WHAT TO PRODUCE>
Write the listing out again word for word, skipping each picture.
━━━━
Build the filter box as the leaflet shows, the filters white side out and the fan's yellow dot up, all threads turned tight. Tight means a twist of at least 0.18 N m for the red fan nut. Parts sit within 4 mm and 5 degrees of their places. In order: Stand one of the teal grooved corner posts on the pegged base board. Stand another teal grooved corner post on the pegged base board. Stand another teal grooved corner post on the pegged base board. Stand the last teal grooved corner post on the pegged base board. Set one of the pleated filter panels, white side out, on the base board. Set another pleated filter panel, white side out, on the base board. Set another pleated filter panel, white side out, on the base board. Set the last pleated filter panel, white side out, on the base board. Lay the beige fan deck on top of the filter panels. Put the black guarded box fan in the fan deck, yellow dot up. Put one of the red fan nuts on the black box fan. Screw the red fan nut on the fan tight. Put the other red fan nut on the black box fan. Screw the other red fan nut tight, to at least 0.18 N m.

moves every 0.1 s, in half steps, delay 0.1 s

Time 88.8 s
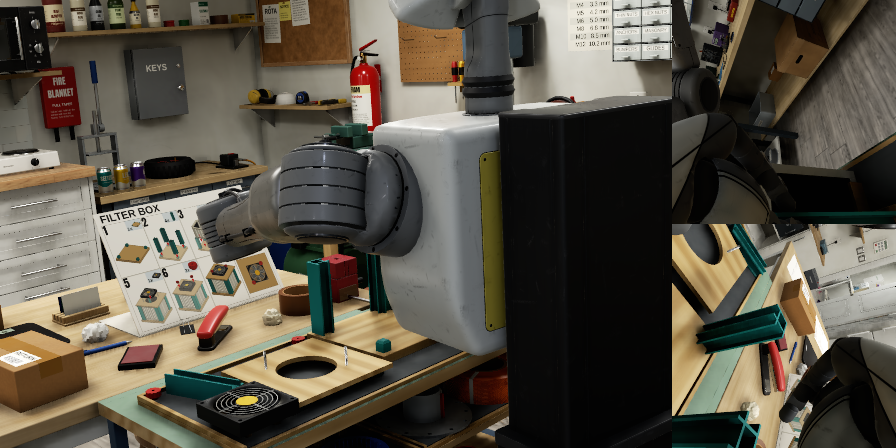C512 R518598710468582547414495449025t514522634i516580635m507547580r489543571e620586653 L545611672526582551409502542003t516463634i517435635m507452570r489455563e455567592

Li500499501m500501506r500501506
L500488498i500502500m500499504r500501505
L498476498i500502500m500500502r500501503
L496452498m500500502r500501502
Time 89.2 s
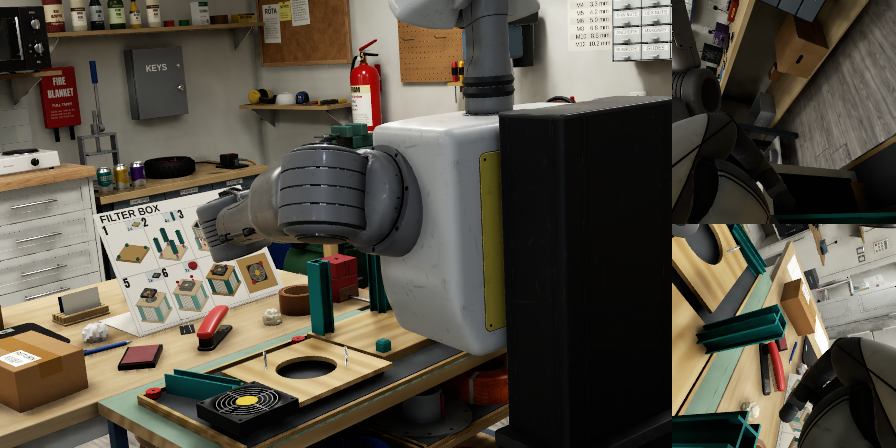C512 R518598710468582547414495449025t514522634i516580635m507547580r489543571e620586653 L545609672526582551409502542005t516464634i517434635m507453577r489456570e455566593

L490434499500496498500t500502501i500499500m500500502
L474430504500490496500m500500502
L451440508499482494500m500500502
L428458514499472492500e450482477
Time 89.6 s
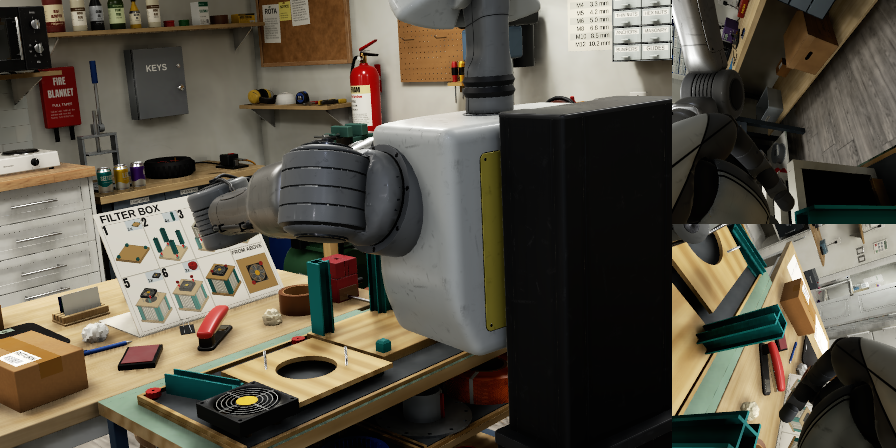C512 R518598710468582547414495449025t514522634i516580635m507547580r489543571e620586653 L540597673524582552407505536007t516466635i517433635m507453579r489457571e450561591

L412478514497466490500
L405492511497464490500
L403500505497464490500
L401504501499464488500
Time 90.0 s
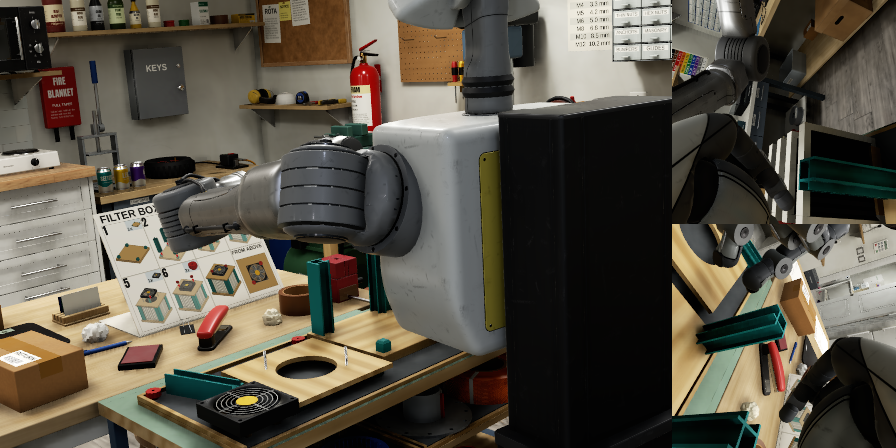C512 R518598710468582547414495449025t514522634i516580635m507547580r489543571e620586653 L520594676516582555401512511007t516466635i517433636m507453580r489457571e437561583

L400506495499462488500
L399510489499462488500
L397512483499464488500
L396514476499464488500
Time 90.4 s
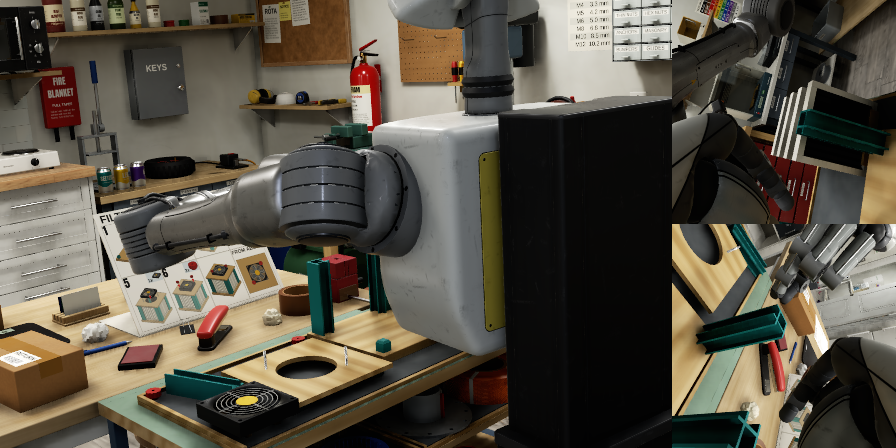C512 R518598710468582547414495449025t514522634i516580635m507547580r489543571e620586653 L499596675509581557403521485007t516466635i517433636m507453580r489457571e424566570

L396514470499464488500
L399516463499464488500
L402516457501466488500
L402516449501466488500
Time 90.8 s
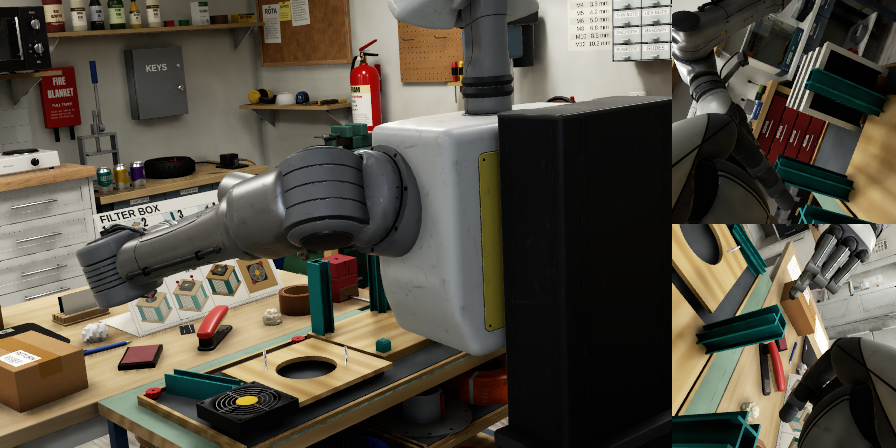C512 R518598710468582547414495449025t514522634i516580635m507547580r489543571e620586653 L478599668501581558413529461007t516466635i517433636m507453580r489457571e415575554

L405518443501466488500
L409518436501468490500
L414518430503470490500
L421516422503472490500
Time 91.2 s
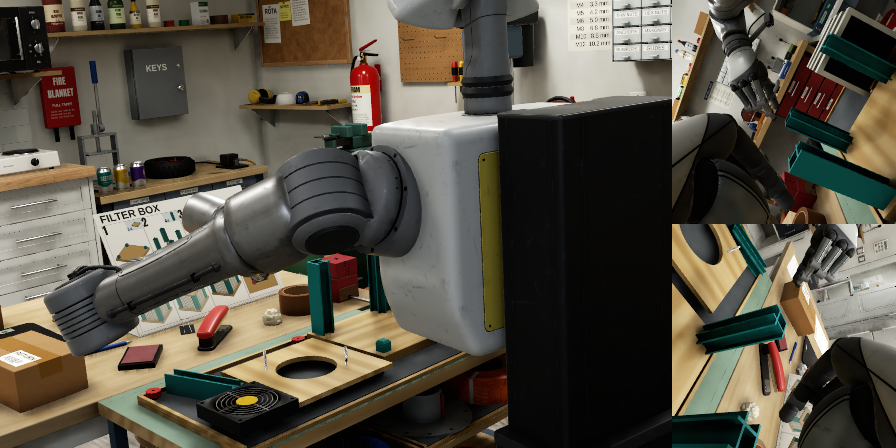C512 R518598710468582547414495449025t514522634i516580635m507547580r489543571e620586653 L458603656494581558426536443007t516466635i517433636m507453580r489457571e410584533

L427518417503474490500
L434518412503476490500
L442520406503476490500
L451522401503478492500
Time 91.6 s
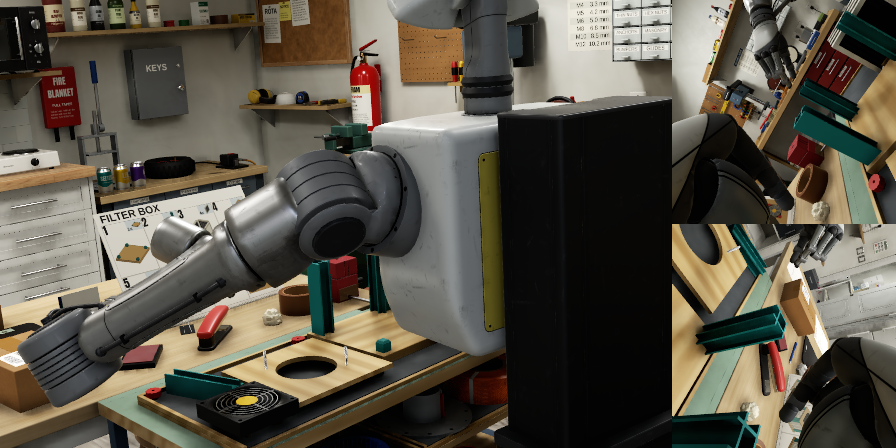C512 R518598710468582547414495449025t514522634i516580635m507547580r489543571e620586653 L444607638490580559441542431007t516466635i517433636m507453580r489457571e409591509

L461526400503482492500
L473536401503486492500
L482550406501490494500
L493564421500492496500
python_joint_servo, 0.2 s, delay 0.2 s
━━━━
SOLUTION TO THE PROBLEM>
Build the filter box as the leaflet shows, the filters white side out and the fan's yellow dot up, all threads turned tight. Tight means a twist of at least 0.18 N m for the red fan nut. Parts sit within 4 mm and 5 degrees of their places. In order: Stand one of the teal grooved corner posts on the pegged base board. Stand another teal grooved corner post on the pegged base board. Stand another teal grooved corner post on the pegged base board. Stand the last teal grooved corner post on the pegged base board. Set one of the pleated filter panels, white side out, on the base board. Set another pleated filter panel, white side out, on the base board. Set another pleated filter panel, white side out, on the base board. Set the last pleated filter panel, white side out, on the base board. Lay the beige fan deck on top of the filter panels. Put the black guarded box fan in the fan deck, yellow dot up. Put one of the red fan nuts on the black box fan. Screw the red fan nut on the fan tight. Put the other red fan nut on the black box fan. Screw the other red fan nut tight, to at least 0.18 N m.

moves every 0.1 s, in half steps, delay 0.1 s

Time 88.8 s
C512 R518598710468582547414495449025t514522634i516580635m507547580r489543571e620586653 L545611672526582551409502542003t516463634i517435635m507452570r489455563e455567592

Li500499501m500501506r500501506
L500488498i500502500m500499504r500501505
L498476498i500502500m500500502r500501503
L496452498m500500502r500501502
Time 89.2 s
C512 R518598710468582547414495449025t514522634i516580635m507547580r489543571e620586653 L545609672526582551409502542005t516464634i517434635m507453577r489456570e455566593

L490434499500496498500t500502501i500499500m500500502
L474430504500490496500m500500502
L451440508499482494500m500500502
L428458514499472492500e450482477
Time 89.6 s
C512 R518598710468582547414495449025t514522634i516580635m507547580r489543571e620586653 L540597673524582552407505536007t516466635i517433635m507453579r489457571e450561591

L412478514497466490500
L405492511497464490500
L403500505497464490500
L401504501499464488500
Time 90.0 s
C512 R518598710468582547414495449025t514522634i516580635m507547580r489543571e620586653 L520594676516582555401512511007t516466635i517433636m507453580r489457571e437561583

L400506495499462488500
L399510489499462488500
L397512483499464488500
L396514476499464488500
Time 90.4 s
C512 R518598710468582547414495449025t514522634i516580635m507547580r489543571e620586653 L499596675509581557403521485007t516466635i517433636m507453580r489457571e424566570

L396514470499464488500
L399516463499464488500
L402516457501466488500
L402516449501466488500
Time 90.8 s
C512 R518598710468582547414495449025t514522634i516580635m507547580r489543571e620586653 L478599668501581558413529461007t516466635i517433636m507453580r489457571e415575554

L405518443501466488500
L409518436501468490500
L414518430503470490500
L421516422503472490500
Time 91.2 s
C512 R518598710468582547414495449025t514522634i516580635m507547580r489543571e620586653 L458603656494581558426536443007t516466635i517433636m507453580r489457571e410584533

L427518417503474490500
L434518412503476490500
L442520406503476490500
L451522401503478492500
Time 91.6 s
C512 R518598710468582547414495449025t514522634i516580635m507547580r489543571e620586653 L444607638490580559441542431007t516466635i517433636m507453580r489457571e409591509

L461526400503482492500
L473536401503486492500
L482550406501490494500
L493564421500492496500
python_joint_servo, 0.2 s, delay 0.2 s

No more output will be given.